In its letter to the Board, KPMG also said that the proposed standard is overly prescriptive. KPMG asserted that a confirmation standard should not represent a checklist of requirements, but rather should be a collection of guiding principles for auditors to apply to the particular facts and circumstances of a given audit using professional judgment. Echoing this theme, PwC said that the new standard encourages a checklist approach that is inconsistent with the framework of the Board's recently adopted risk assessment standards.
Noting that the proposed standard is prescriptive and contradicts the concept of risk-based auditing, McGladrey said that an effective risk-based audit approach is dependent on the auditor’s use of professional judgment in identifying and assessing risks of material misstatement and in designing and performing further audit procedures in response to those risks. In the firm’s view, prescriptive procedures inhibit the auditor’s use of professional judgment based on the facts and circumstances of the entity and its environment. In many instances, the Board could achieve its objectives by providing additional guidance regarding the auditor’s use of professional judgment, rather than requiring adherence to rigid, prescriptive requirements.
In its comments, Deloitte agreed that the prescriptive direction regarding the use of confirmations in the proposed standard is inconsistent with the direction of the risk assessment standards, which are premised on the planning and performance of audit procedures that the auditor believes will be most effective in addressing the identified risks. Prescriptive requirements, by their nature, can never be comprehensive in addressing any and all facts and circumstances of a particular situation, explained Deloitte, and may even detract from the ability of the auditor to exercise professional judgment in performing procedures that are likely to be most effective in addressing identified risks of misstatement.
In addition, establishing detailed requirements to always obtain confirmations in a wide variety of situations also conveys the notion that confirmations are therefore always more reliable or effective than other forms of audit evidence.
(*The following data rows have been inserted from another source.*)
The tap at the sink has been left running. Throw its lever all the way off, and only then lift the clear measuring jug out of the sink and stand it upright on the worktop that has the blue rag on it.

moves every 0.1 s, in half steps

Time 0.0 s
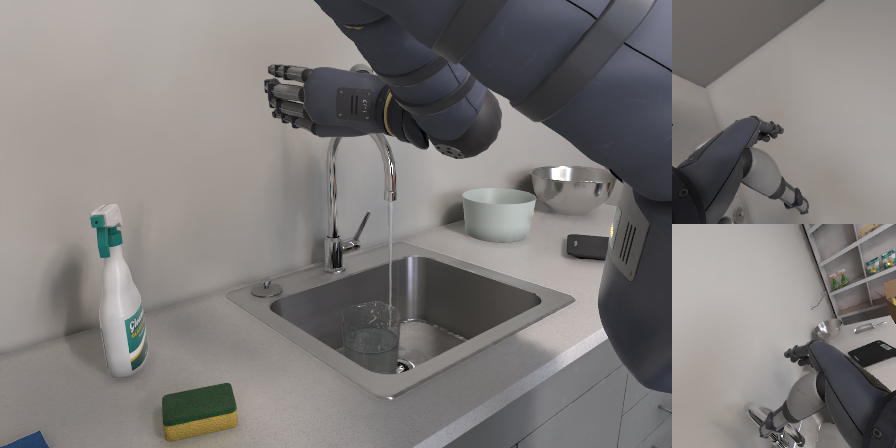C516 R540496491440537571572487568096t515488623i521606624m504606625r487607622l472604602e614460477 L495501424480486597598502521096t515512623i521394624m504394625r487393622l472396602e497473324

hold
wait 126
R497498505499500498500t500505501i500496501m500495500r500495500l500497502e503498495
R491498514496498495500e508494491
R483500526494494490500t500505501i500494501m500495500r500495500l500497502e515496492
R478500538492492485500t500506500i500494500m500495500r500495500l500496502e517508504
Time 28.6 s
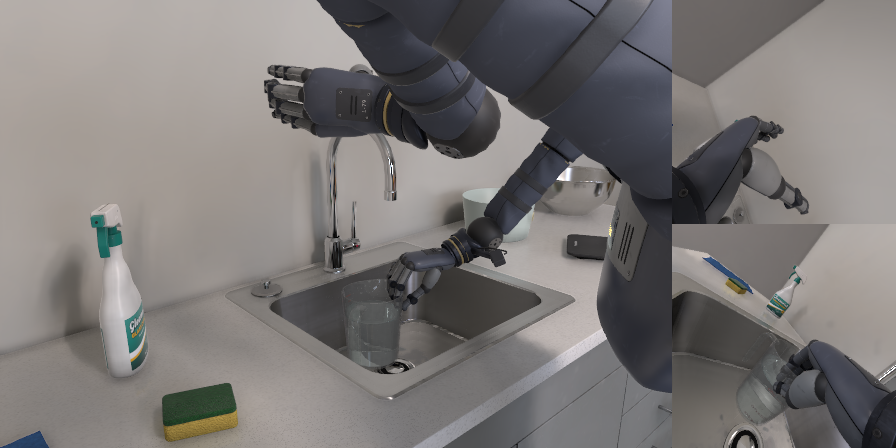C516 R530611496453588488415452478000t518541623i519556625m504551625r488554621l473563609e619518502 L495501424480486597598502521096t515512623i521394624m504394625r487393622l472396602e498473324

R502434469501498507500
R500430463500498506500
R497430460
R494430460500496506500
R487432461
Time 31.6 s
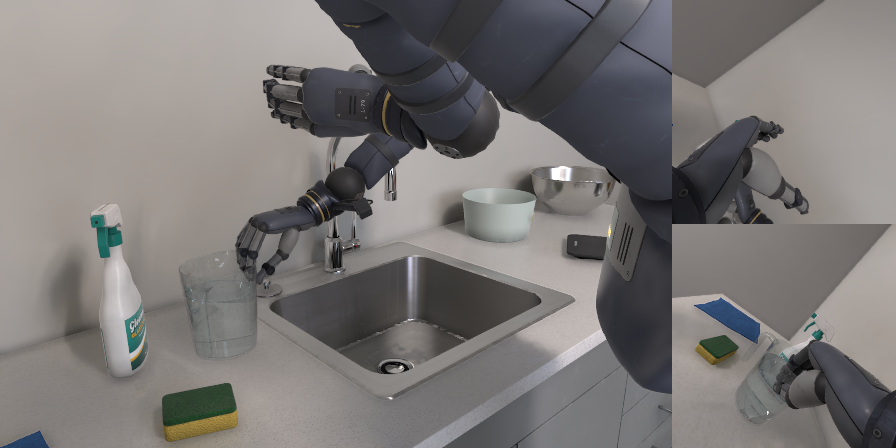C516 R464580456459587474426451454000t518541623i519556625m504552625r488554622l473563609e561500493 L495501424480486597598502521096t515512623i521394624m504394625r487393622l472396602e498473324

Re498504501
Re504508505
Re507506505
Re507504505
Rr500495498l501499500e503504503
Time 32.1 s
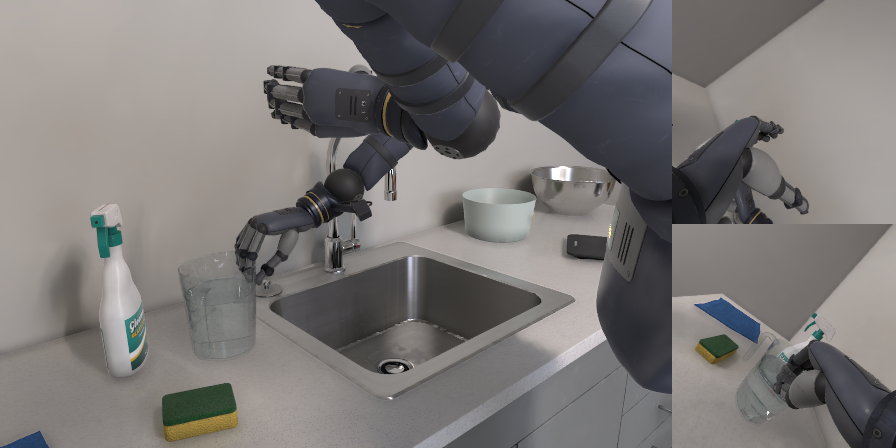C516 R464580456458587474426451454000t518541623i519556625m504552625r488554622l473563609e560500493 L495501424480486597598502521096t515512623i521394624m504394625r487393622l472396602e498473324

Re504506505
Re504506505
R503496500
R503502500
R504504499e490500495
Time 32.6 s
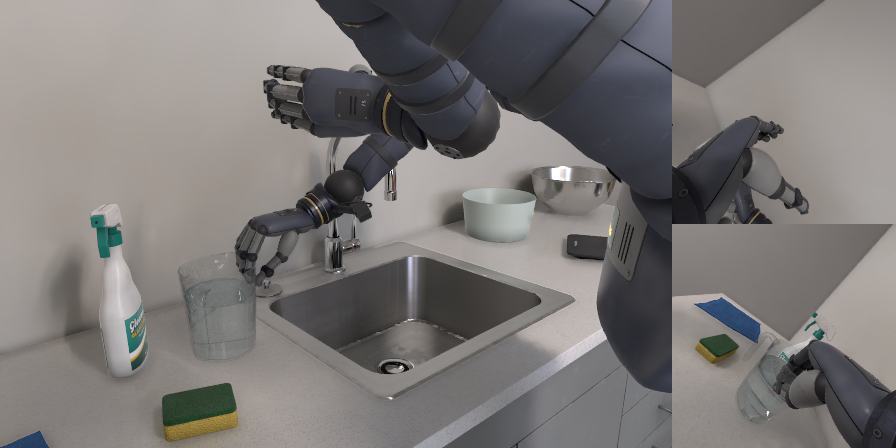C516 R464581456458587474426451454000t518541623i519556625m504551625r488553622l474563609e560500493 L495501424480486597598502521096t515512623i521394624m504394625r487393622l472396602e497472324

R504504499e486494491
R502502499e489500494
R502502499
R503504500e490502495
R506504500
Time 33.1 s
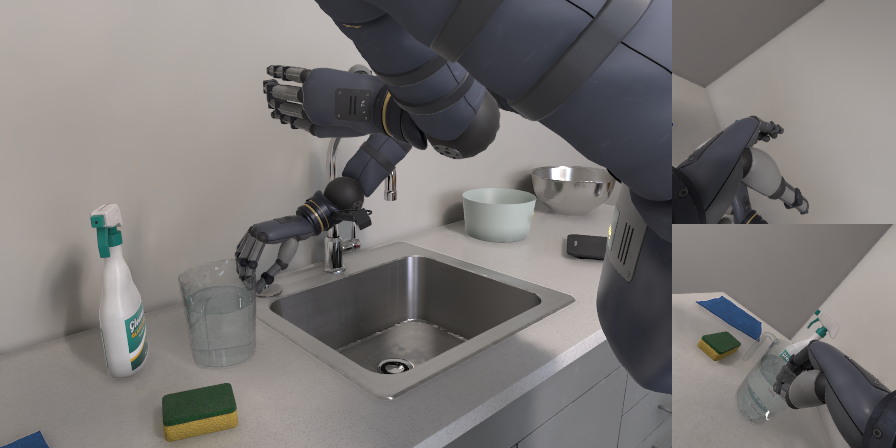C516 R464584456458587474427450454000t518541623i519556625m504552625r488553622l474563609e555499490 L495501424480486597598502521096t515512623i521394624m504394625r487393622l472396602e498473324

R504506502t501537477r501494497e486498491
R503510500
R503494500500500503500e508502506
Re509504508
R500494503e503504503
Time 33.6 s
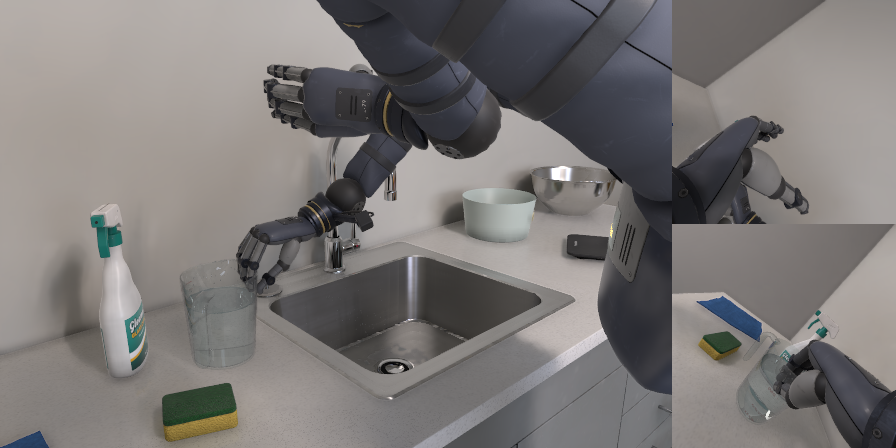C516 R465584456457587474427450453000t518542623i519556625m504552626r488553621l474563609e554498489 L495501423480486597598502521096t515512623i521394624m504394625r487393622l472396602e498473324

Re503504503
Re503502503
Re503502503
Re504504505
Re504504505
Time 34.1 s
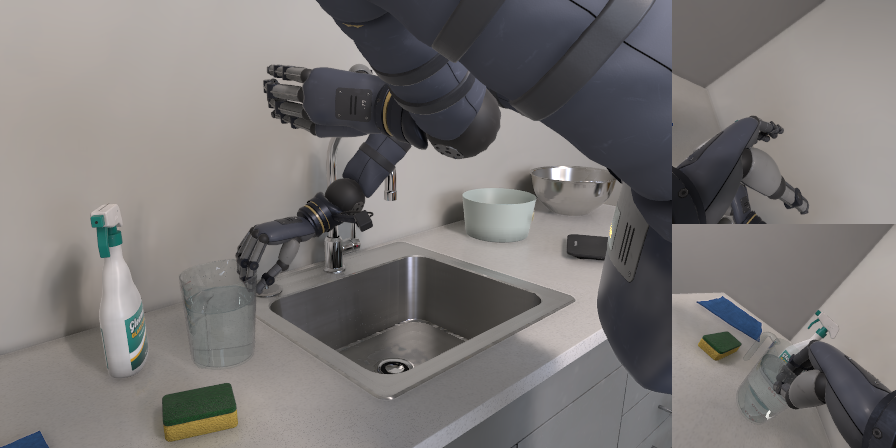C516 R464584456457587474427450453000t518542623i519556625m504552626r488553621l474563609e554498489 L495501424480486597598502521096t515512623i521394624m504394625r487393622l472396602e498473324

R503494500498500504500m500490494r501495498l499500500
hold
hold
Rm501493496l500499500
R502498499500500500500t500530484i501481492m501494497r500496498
Confirmations have limitations, said Deloitte, and other audit procedures may be more effective in addressing particular risks of misstatements.
More broadly, Deloitte emphasized that the effectiveness of the entire confirmation process needs to be improved, with revisions to the auditing standard being only part of what should be a much broader initiative. An effective confirmation process would also make confirming parties accountable for responding promptly, accurately, and completely to confirmation requests without using unnecessary restrictive language. In recent years, noted Deloitte, auditors have experienced declining response rates to confirmation requests and increasing use of disclaimers or restrictive language in confirmation responses.
Deloitte believes that, if adopted, provisions in the proposed standard calling for significantly more confirmation requests will exacerbate these issues. Deloitte urged the Board, before finalizing the standard, to engage the SEC and the issuer and auditor communities in an effort to improve the effectiveness of the entire confirmation process. Without such an effort, Deloitte questioned the ability of auditors to successfully implement the proposed standard.